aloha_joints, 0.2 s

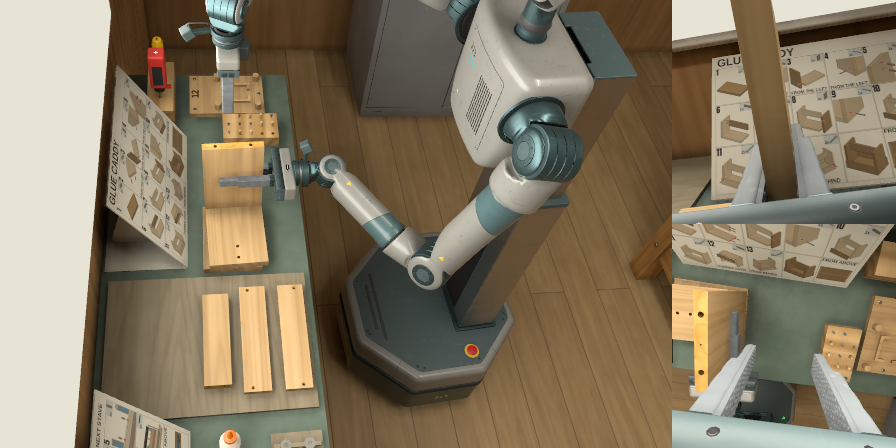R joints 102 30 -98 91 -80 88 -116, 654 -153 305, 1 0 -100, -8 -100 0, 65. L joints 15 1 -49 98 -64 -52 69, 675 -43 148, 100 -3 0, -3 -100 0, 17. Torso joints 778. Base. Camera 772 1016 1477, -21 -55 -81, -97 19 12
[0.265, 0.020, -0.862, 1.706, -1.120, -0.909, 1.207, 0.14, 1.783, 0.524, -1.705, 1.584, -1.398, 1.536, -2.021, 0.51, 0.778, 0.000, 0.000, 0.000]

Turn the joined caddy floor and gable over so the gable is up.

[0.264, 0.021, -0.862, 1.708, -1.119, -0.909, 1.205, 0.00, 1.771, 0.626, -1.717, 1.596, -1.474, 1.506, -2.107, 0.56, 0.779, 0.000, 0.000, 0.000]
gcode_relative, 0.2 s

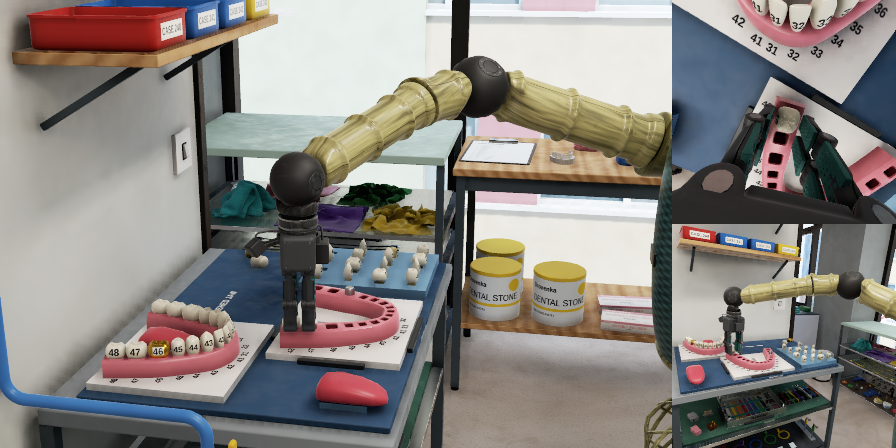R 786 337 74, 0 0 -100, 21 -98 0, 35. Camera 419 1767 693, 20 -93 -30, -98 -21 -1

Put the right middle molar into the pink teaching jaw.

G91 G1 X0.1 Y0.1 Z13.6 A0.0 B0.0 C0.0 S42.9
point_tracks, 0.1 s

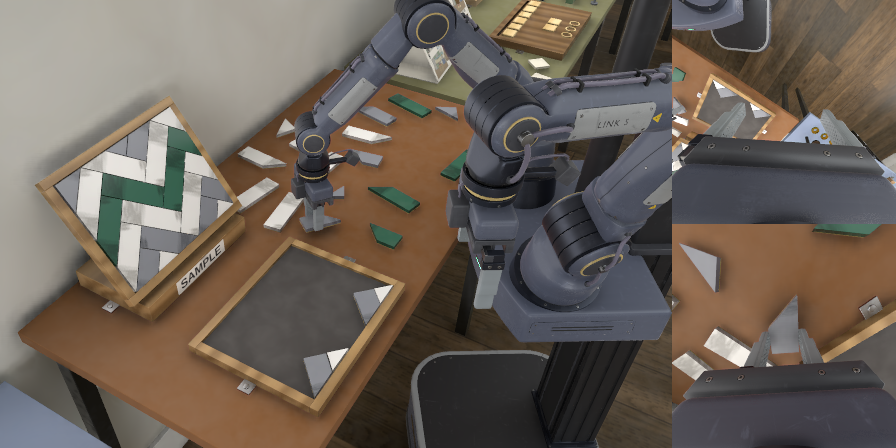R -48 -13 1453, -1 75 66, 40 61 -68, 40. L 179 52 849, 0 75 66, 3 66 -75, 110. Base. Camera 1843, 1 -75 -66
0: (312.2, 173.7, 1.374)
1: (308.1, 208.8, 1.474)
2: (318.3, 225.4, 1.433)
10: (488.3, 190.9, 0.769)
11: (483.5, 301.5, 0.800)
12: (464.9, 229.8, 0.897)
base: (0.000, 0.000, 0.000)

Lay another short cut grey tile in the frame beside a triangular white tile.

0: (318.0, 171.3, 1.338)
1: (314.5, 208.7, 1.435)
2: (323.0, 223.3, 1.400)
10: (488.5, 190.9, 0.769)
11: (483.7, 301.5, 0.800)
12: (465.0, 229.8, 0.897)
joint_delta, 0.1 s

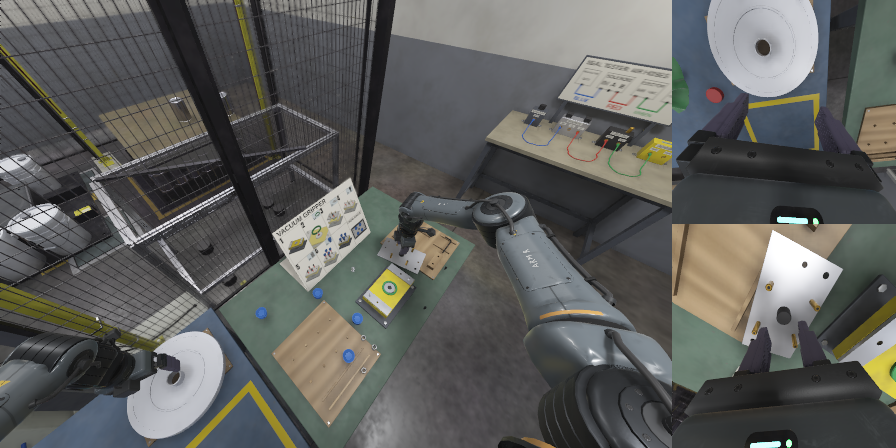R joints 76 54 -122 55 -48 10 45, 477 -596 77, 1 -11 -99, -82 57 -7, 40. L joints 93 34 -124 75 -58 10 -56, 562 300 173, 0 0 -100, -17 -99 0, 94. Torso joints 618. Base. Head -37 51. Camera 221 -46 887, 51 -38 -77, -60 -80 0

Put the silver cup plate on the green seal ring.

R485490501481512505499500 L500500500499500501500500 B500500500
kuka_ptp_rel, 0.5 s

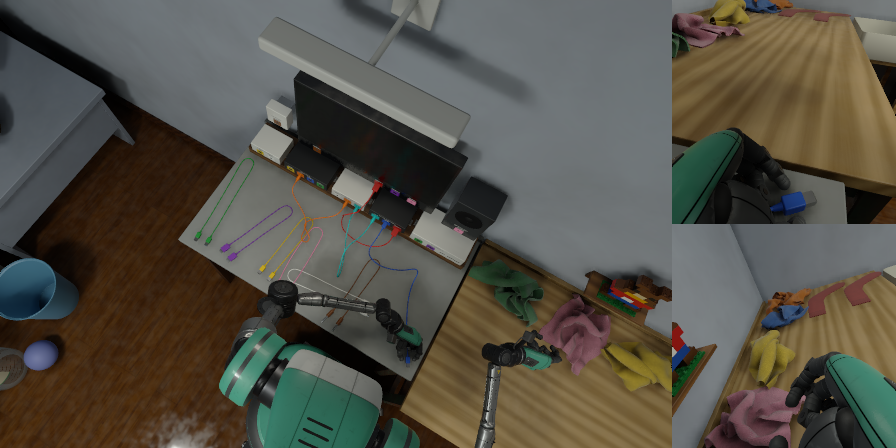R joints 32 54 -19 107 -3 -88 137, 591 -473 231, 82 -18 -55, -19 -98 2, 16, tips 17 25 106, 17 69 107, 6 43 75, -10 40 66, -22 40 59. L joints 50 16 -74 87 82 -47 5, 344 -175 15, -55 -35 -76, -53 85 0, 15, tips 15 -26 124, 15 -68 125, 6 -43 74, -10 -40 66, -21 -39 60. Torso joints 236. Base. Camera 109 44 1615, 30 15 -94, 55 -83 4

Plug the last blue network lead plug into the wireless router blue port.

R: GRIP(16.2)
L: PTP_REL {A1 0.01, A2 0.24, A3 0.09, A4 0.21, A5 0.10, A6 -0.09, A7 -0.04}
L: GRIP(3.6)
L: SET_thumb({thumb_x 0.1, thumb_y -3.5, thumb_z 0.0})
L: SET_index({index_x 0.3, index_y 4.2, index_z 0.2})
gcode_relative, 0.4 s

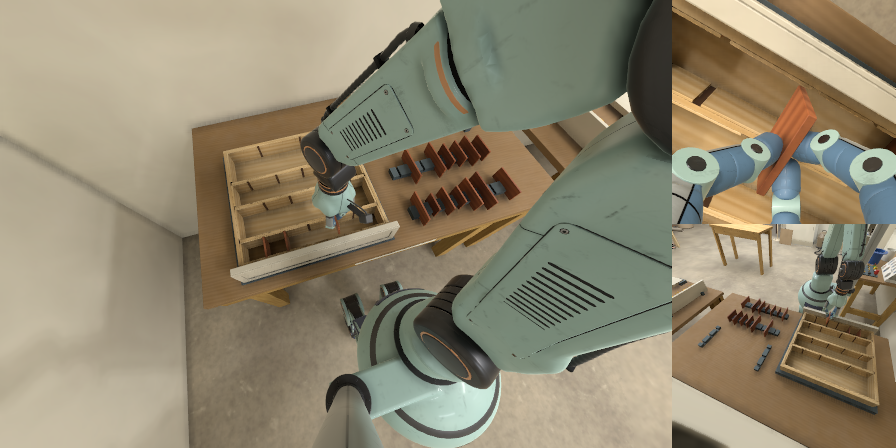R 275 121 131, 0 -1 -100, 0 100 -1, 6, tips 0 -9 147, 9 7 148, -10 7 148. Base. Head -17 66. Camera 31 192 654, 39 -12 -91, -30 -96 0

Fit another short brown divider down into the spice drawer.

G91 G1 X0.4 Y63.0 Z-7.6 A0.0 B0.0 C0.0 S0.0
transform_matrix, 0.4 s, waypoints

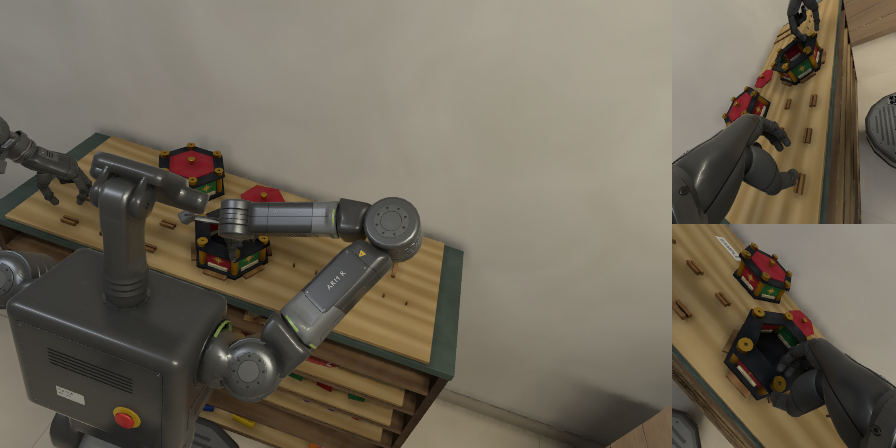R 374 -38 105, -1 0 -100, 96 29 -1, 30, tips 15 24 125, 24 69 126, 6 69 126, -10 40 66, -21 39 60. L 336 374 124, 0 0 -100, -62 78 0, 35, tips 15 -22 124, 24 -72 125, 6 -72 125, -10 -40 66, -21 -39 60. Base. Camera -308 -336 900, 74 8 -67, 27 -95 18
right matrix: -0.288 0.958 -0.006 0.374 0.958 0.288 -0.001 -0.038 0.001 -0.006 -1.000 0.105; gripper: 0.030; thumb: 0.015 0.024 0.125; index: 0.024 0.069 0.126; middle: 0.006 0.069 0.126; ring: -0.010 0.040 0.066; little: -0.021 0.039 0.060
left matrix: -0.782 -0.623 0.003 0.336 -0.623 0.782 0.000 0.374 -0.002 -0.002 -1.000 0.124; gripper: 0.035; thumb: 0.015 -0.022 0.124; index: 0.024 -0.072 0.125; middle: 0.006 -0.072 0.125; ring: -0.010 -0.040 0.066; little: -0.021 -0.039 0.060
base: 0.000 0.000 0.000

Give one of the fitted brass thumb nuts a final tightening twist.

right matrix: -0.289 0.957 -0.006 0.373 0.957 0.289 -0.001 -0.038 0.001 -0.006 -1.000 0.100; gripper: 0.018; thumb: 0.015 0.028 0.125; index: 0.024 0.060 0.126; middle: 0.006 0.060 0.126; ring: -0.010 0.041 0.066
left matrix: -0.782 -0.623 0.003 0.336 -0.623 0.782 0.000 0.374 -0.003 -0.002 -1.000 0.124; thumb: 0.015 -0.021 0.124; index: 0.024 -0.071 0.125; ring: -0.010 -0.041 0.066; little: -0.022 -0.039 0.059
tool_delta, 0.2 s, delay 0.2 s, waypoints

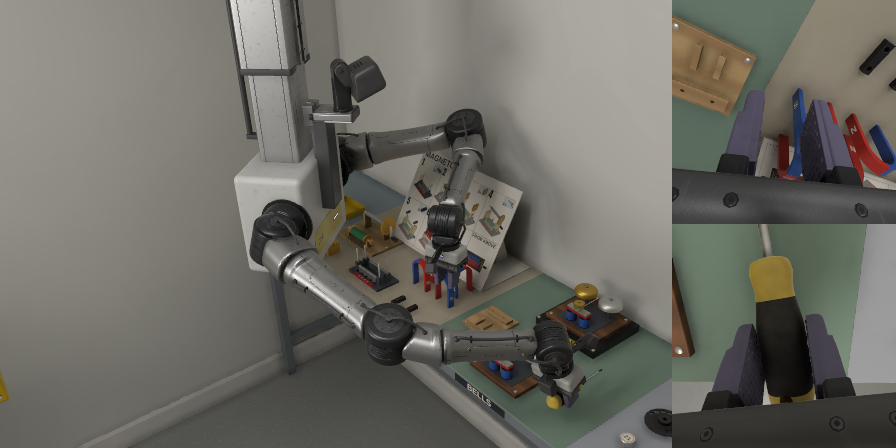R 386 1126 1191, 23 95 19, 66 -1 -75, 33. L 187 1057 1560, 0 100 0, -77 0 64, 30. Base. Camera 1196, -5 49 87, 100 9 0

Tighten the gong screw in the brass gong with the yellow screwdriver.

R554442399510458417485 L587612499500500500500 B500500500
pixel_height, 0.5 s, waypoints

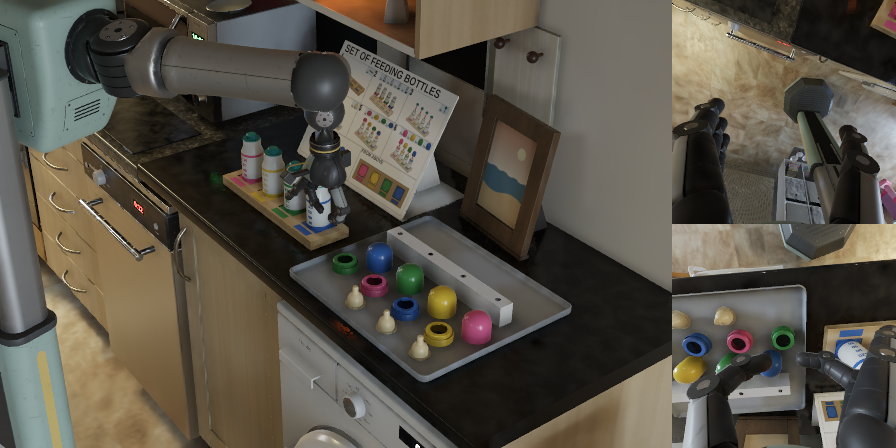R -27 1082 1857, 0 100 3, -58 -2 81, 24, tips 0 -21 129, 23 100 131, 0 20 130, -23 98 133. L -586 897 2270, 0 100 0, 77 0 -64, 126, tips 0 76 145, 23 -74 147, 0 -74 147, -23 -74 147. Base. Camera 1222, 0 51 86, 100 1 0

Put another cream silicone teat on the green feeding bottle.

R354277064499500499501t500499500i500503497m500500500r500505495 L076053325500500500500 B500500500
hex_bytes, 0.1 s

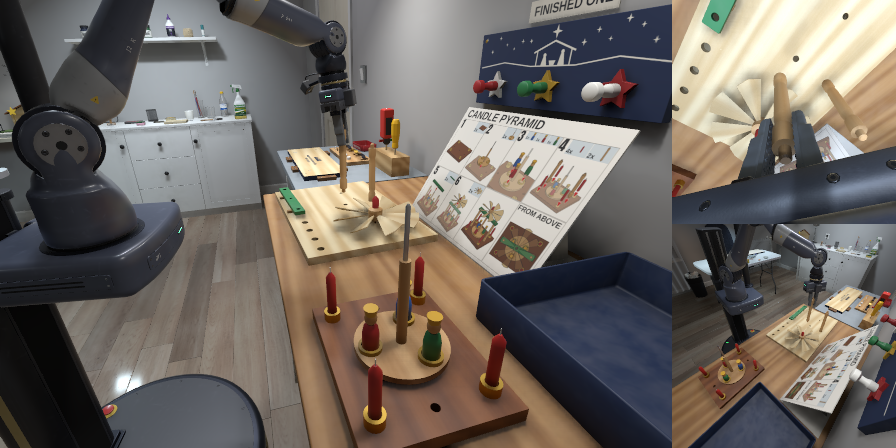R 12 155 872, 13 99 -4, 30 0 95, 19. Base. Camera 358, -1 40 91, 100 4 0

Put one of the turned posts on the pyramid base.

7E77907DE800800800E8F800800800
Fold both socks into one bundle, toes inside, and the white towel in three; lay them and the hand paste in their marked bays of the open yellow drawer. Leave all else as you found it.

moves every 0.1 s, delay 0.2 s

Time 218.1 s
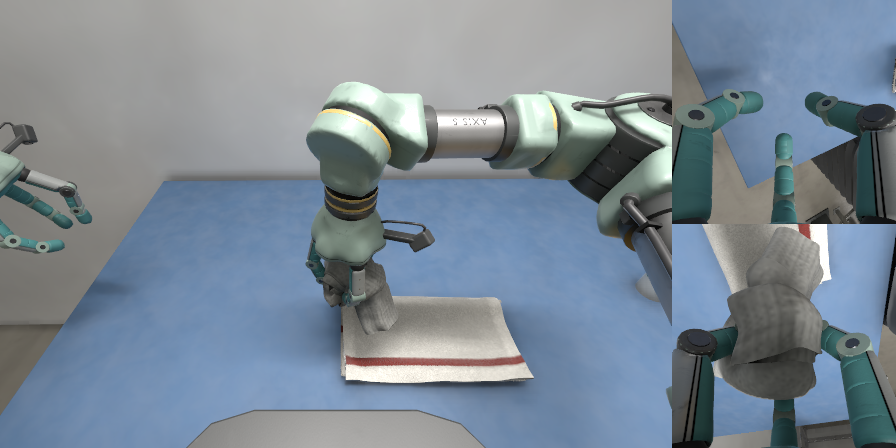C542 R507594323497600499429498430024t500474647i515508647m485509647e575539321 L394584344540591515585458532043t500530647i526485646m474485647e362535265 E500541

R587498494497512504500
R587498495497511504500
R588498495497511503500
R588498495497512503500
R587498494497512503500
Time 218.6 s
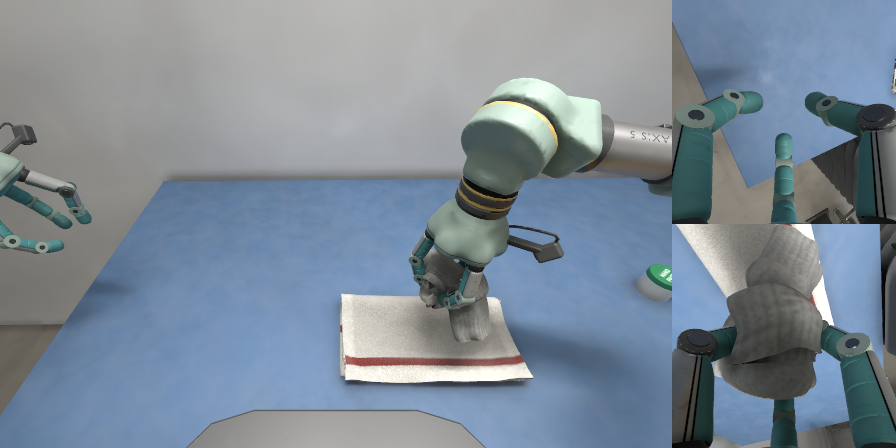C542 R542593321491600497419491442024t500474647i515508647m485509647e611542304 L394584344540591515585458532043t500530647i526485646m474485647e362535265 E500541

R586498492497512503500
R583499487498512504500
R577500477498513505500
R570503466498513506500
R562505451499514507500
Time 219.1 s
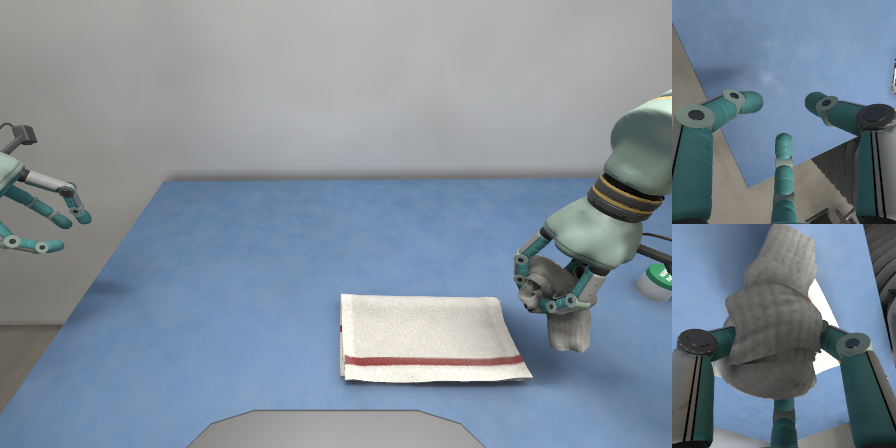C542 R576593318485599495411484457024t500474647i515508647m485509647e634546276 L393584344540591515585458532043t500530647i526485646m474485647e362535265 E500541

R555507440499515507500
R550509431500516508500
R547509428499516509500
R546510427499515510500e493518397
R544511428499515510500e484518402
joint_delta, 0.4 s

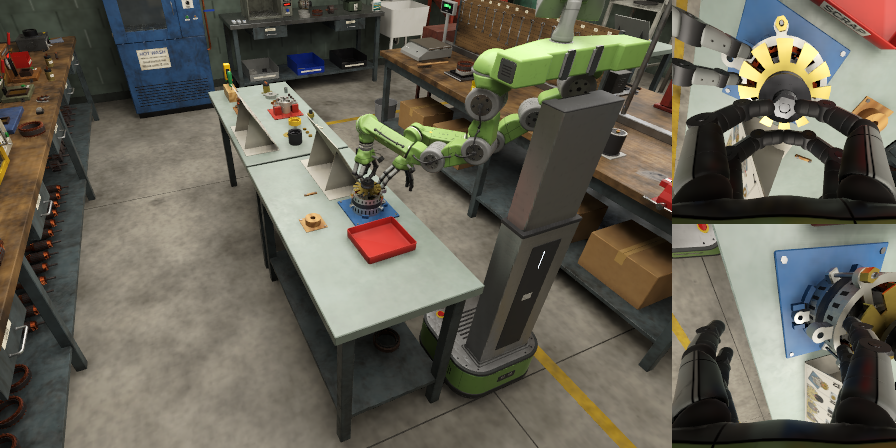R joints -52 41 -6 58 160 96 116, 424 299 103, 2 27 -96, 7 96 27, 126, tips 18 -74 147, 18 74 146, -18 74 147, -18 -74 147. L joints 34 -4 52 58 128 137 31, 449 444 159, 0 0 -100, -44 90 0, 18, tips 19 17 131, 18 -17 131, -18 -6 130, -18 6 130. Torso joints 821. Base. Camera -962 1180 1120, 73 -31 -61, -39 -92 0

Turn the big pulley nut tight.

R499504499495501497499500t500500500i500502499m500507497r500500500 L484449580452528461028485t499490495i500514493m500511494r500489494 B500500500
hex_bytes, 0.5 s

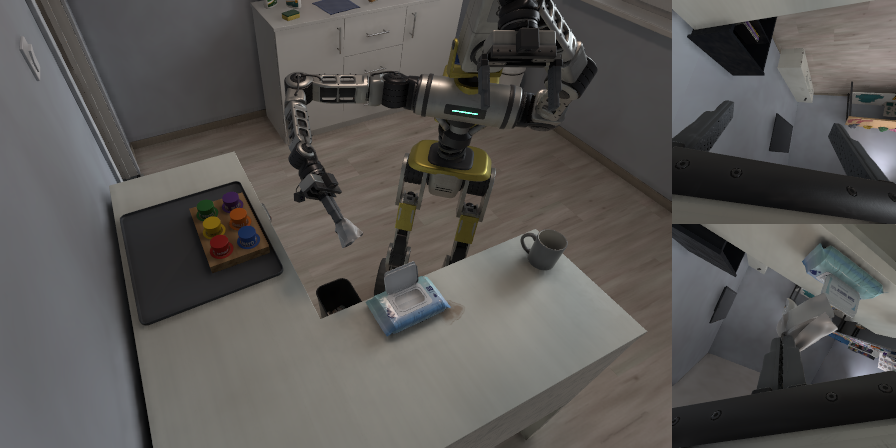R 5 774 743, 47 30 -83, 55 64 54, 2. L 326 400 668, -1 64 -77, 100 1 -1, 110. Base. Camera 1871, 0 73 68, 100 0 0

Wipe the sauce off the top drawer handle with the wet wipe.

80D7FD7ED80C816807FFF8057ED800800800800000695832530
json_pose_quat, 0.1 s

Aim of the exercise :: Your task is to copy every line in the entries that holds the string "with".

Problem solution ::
Tighten the gong screw in the brass gong with the yellow screwdriver.
Wipe the sauce off the top drawer handle with the wet wipe.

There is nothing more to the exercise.